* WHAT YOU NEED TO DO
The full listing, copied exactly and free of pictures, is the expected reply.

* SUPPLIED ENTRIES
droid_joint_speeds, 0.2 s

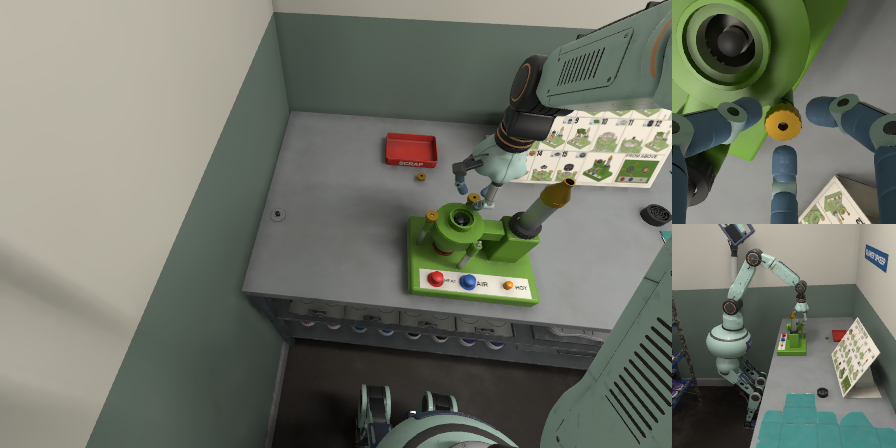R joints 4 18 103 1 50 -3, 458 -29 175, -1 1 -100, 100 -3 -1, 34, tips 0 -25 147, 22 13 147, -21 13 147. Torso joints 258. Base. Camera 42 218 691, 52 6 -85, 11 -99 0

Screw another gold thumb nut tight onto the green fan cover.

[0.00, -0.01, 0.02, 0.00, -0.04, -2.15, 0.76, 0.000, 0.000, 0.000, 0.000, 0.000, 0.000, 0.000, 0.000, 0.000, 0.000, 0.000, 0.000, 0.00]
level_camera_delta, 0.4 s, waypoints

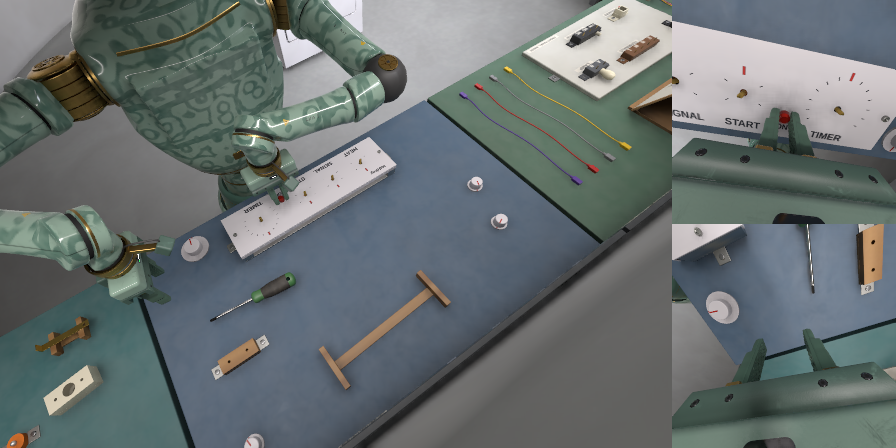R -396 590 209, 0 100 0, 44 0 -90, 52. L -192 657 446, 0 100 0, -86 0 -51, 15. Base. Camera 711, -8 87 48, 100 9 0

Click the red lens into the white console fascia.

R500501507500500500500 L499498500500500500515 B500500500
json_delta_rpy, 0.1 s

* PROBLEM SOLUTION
droid_joint_speeds, 0.2 s

R joints 4 18 103 1 50 -3, 458 -29 175, -1 1 -100, 100 -3 -1, 34, tips 0 -25 147, 22 13 147, -21 13 147. Torso joints 258. Base. Camera 42 218 691, 52 6 -85, 11 -99 0

Screw another gold thumb nut tight onto the green fan cover.

[0.00, -0.01, 0.02, 0.00, -0.04, -2.15, 0.76, 0.000, 0.000, 0.000, 0.000, 0.000, 0.000, 0.000, 0.000, 0.000, 0.000, 0.000, 0.000, 0.00]
level_camera_delta, 0.4 s, waypoints

R -396 590 209, 0 100 0, 44 0 -90, 52. L -192 657 446, 0 100 0, -86 0 -51, 15. Base. Camera 711, -8 87 48, 100 9 0

Click the red lens into the white console fascia.

R500501507500500500500 L499498500500500500515 B500500500
json_delta_rpy, 0.1 s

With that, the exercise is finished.